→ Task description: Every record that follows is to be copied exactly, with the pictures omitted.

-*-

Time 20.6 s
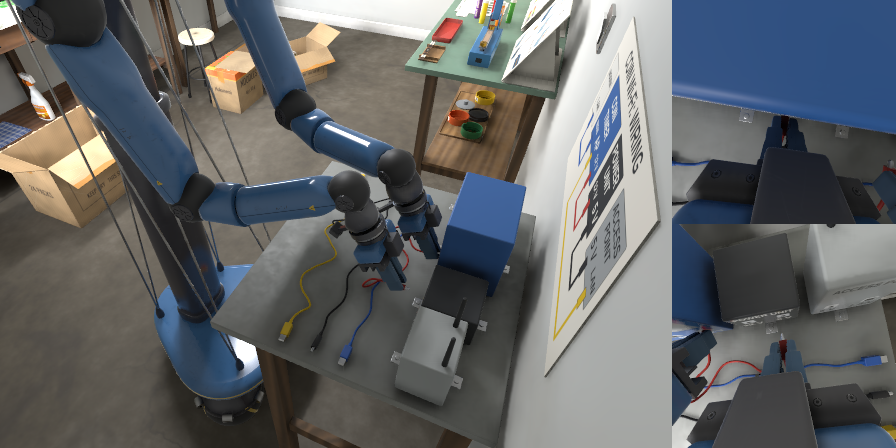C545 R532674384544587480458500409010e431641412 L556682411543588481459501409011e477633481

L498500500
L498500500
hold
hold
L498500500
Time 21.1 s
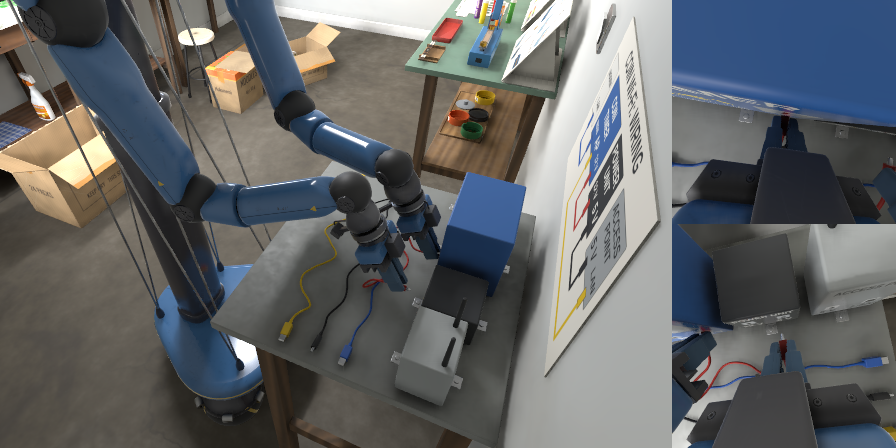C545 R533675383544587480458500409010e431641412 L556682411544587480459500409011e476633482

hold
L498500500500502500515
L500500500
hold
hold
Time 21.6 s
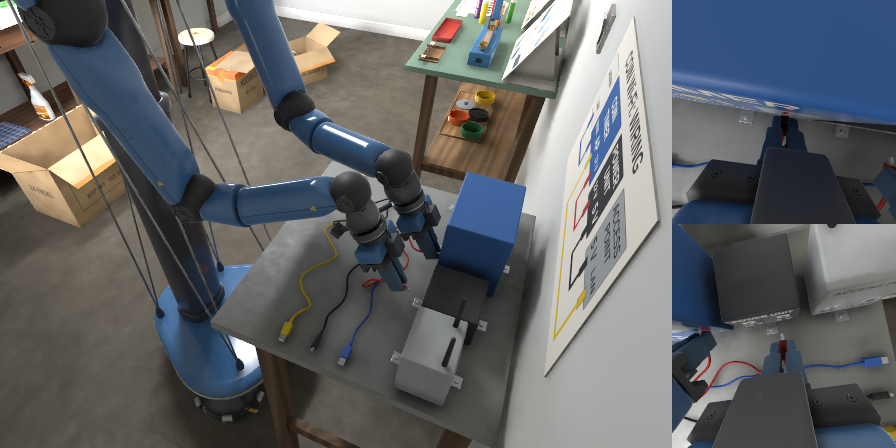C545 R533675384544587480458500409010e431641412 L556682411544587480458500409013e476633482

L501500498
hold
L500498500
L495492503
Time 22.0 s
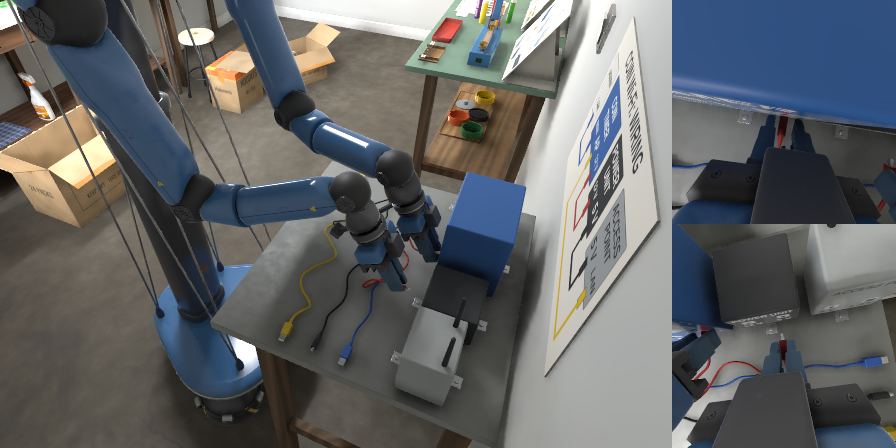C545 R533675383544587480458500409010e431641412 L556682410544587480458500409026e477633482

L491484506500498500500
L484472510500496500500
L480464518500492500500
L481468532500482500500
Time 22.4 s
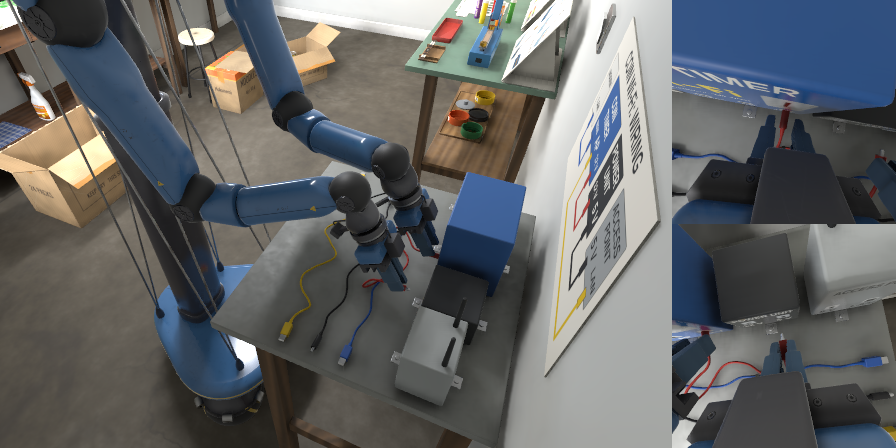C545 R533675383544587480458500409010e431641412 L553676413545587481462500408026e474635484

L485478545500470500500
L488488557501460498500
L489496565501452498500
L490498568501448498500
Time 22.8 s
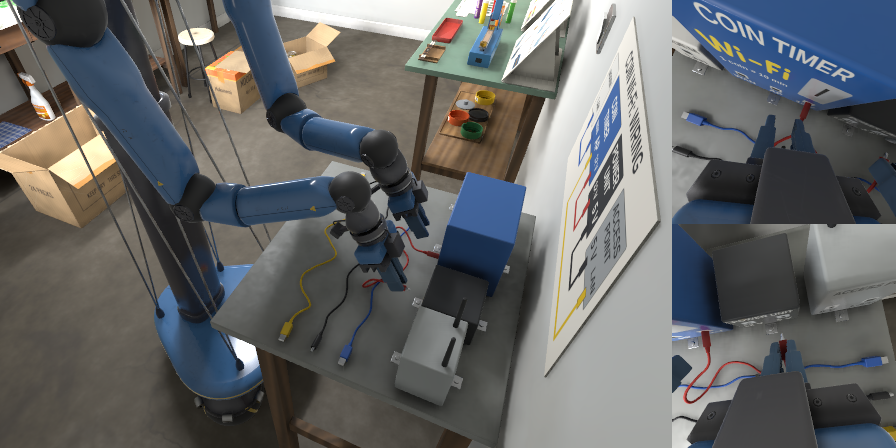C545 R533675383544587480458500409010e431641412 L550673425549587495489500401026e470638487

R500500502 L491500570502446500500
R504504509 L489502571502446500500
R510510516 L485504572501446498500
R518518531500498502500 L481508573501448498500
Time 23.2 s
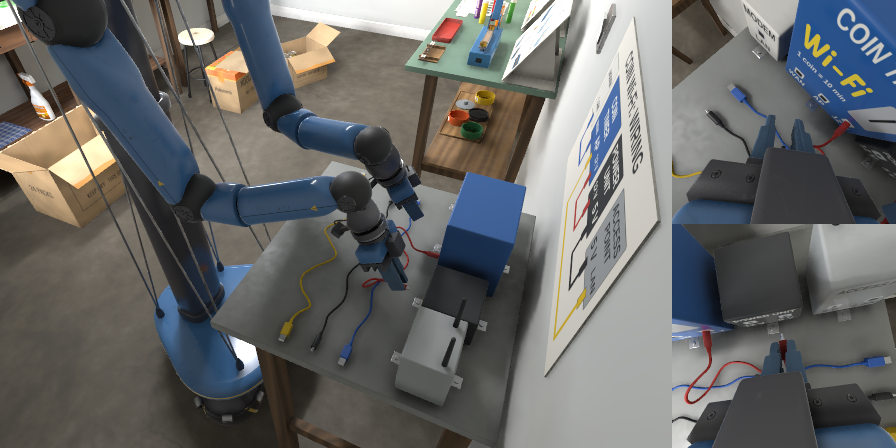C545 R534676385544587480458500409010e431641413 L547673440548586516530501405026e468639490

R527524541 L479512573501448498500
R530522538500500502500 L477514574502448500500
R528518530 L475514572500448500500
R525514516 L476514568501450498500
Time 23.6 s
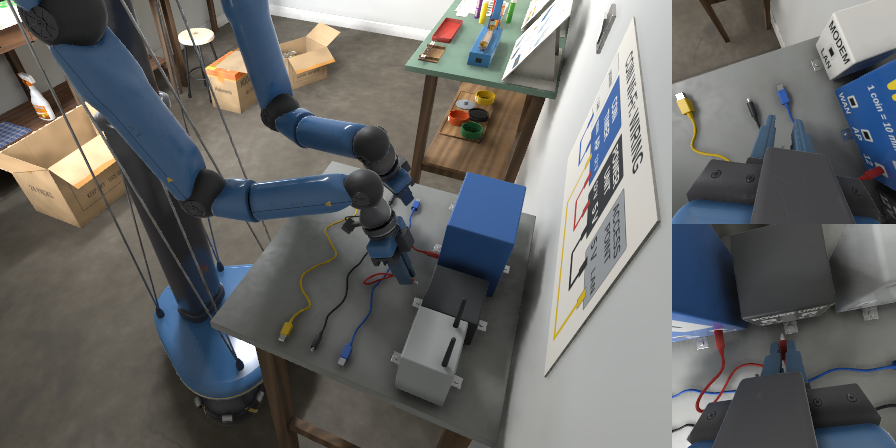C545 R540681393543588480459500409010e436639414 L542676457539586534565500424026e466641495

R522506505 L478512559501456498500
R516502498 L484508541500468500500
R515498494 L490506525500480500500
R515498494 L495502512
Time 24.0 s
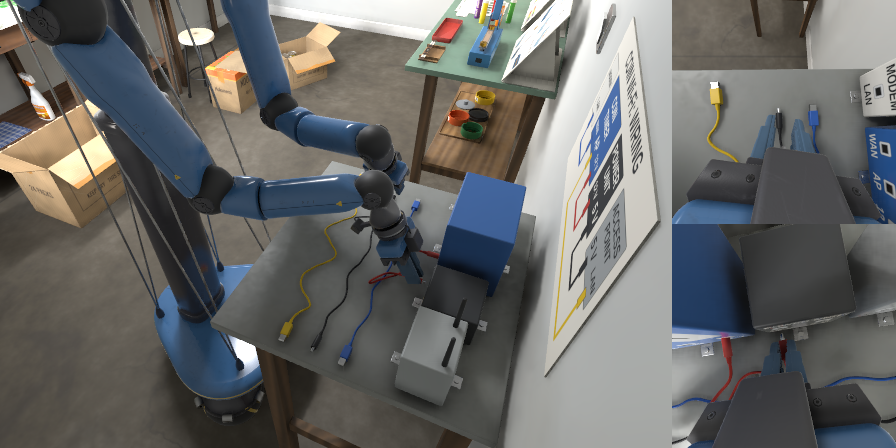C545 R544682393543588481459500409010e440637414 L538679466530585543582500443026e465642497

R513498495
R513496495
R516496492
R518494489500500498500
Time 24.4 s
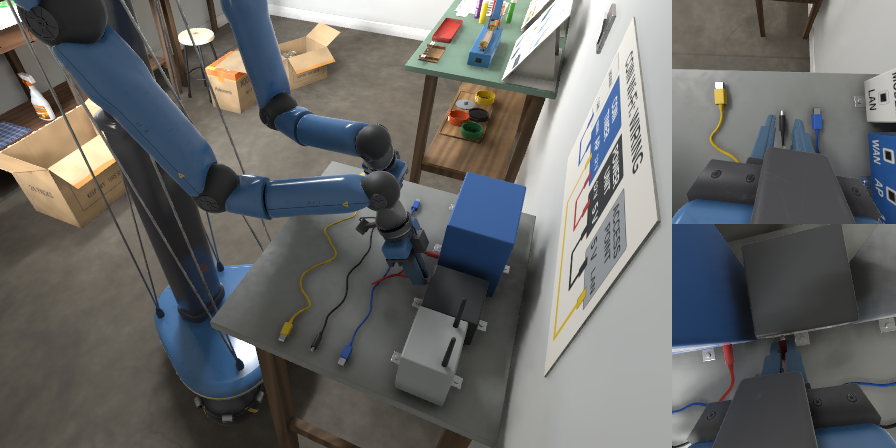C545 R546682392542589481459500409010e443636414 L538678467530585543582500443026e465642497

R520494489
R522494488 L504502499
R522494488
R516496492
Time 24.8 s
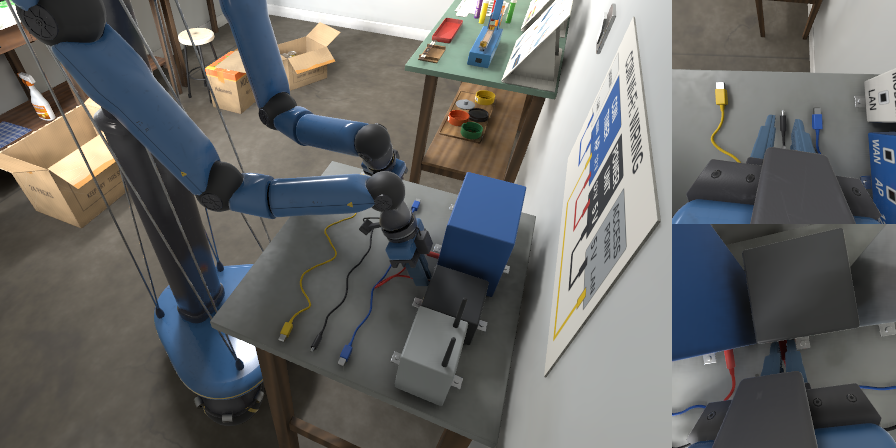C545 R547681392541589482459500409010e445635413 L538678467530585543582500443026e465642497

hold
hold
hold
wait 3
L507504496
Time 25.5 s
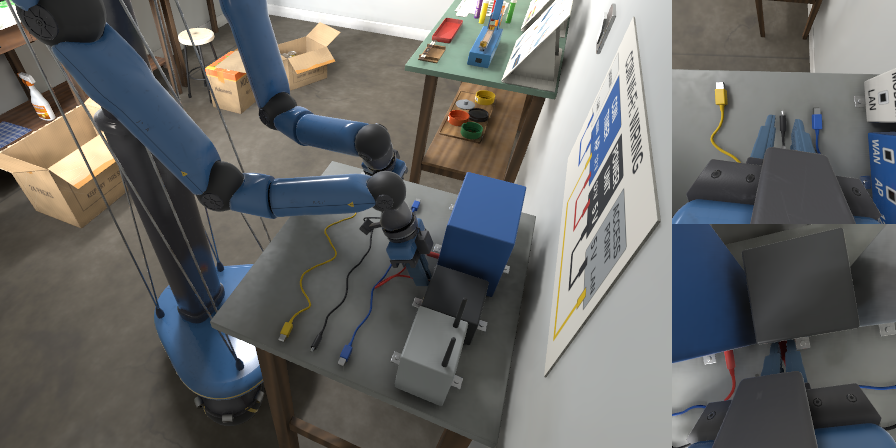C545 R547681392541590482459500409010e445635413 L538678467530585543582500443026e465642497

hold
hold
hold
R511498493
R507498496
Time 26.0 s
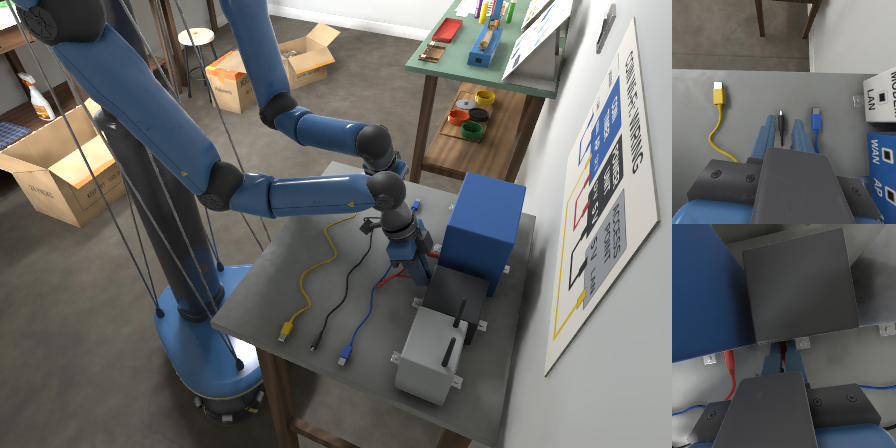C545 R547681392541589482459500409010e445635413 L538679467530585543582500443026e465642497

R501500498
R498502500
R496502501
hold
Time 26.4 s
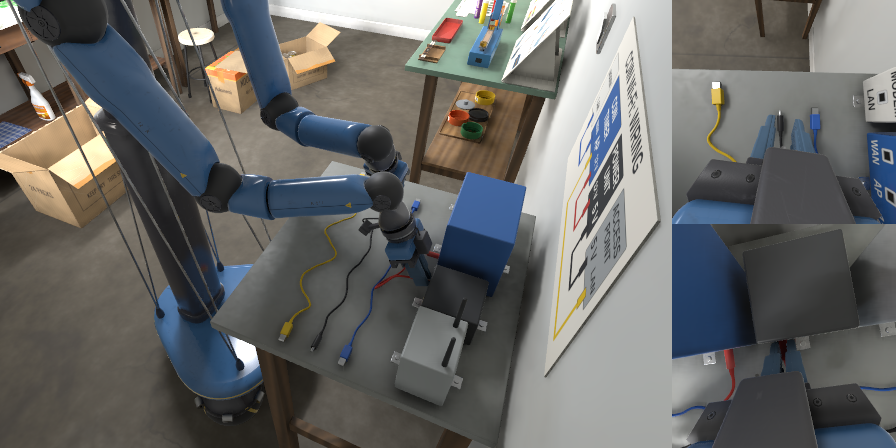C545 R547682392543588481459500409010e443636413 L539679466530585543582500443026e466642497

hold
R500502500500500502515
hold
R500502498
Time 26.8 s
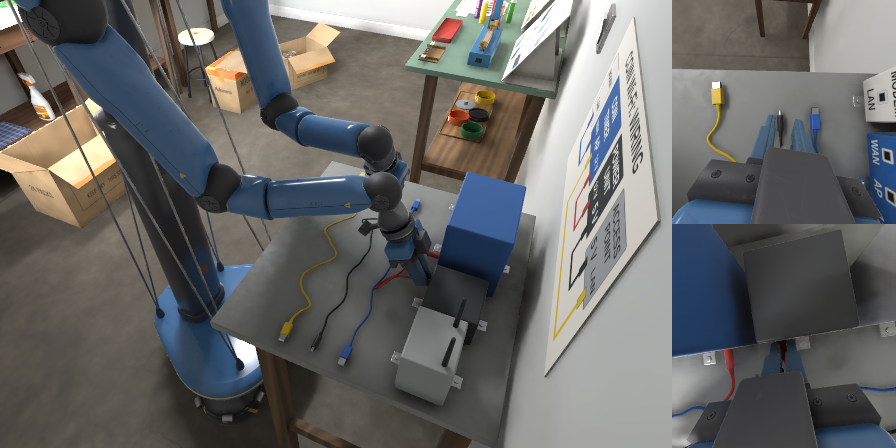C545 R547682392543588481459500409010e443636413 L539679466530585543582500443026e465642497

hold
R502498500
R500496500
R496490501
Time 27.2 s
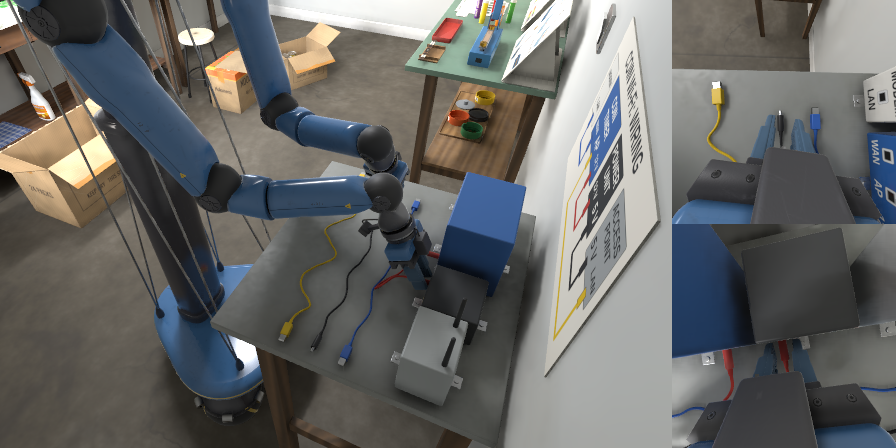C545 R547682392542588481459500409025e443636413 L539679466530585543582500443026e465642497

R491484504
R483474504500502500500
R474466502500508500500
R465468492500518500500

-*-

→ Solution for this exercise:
Time 20.6 s
C545 R532674384544587480458500409010e431641412 L556682411543588481459501409011e477633481

L498500500
L498500500
hold
hold
L498500500
Time 21.1 s
C545 R533675383544587480458500409010e431641412 L556682411544587480459500409011e476633482

hold
L498500500500502500515
L500500500
hold
hold
Time 21.6 s
C545 R533675384544587480458500409010e431641412 L556682411544587480458500409013e476633482

L501500498
hold
L500498500
L495492503
Time 22.0 s
C545 R533675383544587480458500409010e431641412 L556682410544587480458500409026e477633482

L491484506500498500500
L484472510500496500500
L480464518500492500500
L481468532500482500500
Time 22.4 s
C545 R533675383544587480458500409010e431641412 L553676413545587481462500408026e474635484

L485478545500470500500
L488488557501460498500
L489496565501452498500
L490498568501448498500
Time 22.8 s
C545 R533675383544587480458500409010e431641412 L550673425549587495489500401026e470638487

R500500502 L491500570502446500500
R504504509 L489502571502446500500
R510510516 L485504572501446498500
R518518531500498502500 L481508573501448498500
Time 23.2 s
C545 R534676385544587480458500409010e431641413 L547673440548586516530501405026e468639490

R527524541 L479512573501448498500
R530522538500500502500 L477514574502448500500
R528518530 L475514572500448500500
R525514516 L476514568501450498500
Time 23.6 s
C545 R540681393543588480459500409010e436639414 L542676457539586534565500424026e466641495

R522506505 L478512559501456498500
R516502498 L484508541500468500500
R515498494 L490506525500480500500
R515498494 L495502512
Time 24.0 s
C545 R544682393543588481459500409010e440637414 L538679466530585543582500443026e465642497

R513498495
R513496495
R516496492
R518494489500500498500
Time 24.4 s
C545 R546682392542589481459500409010e443636414 L538678467530585543582500443026e465642497

R520494489
R522494488 L504502499
R522494488
R516496492
Time 24.8 s
C545 R547681392541589482459500409010e445635413 L538678467530585543582500443026e465642497

hold
hold
hold
wait 3
L507504496
Time 25.5 s
C545 R547681392541590482459500409010e445635413 L538678467530585543582500443026e465642497

hold
hold
hold
R511498493
R507498496
Time 26.0 s
C545 R547681392541589482459500409010e445635413 L538679467530585543582500443026e465642497

R501500498
R498502500
R496502501
hold
Time 26.4 s
C545 R547682392543588481459500409010e443636413 L539679466530585543582500443026e466642497

hold
R500502500500500502515
hold
R500502498
Time 26.8 s
C545 R547682392543588481459500409010e443636413 L539679466530585543582500443026e465642497

hold
R502498500
R500496500
R496490501
Time 27.2 s
C545 R547682392542588481459500409025e443636413 L539679466530585543582500443026e465642497

R491484504
R483474504500502500500
R474466502500508500500
R465468492500518500500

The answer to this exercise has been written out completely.